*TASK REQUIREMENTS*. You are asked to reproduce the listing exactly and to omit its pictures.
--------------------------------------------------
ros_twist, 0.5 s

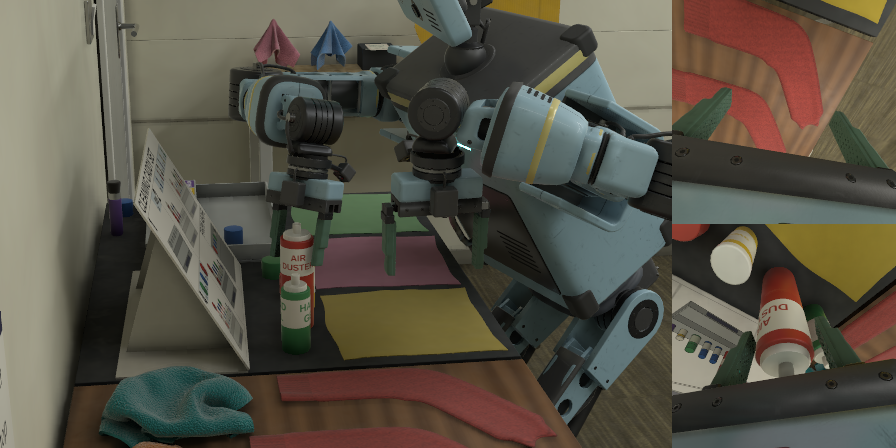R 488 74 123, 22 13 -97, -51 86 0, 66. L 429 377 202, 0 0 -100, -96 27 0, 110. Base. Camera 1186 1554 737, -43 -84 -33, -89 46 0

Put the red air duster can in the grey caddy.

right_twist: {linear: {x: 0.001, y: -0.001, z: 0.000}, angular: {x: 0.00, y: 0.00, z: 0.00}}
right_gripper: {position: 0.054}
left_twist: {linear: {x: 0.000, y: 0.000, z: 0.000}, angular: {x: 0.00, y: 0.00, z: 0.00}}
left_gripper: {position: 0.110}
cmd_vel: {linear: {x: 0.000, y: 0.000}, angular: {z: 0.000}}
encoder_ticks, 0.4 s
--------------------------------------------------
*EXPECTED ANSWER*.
ros_twist, 0.5 s

R 488 74 123, 22 13 -97, -51 86 0, 66. L 429 377 202, 0 0 -100, -96 27 0, 110. Base. Camera 1186 1554 737, -43 -84 -33, -89 46 0

Put the red air duster can in the grey caddy.

right_twist: {linear: {x: 0.001, y: -0.001, z: 0.000}, angular: {x: 0.00, y: 0.00, z: 0.00}}
right_gripper: {position: 0.054}
left_twist: {linear: {x: 0.000, y: 0.000, z: 0.000}, angular: {x: 0.00, y: 0.00, z: 0.00}}
left_gripper: {position: 0.110}
cmd_vel: {linear: {x: 0.000, y: 0.000}, angular: {z: 0.000}}
encoder_ticks, 0.4 s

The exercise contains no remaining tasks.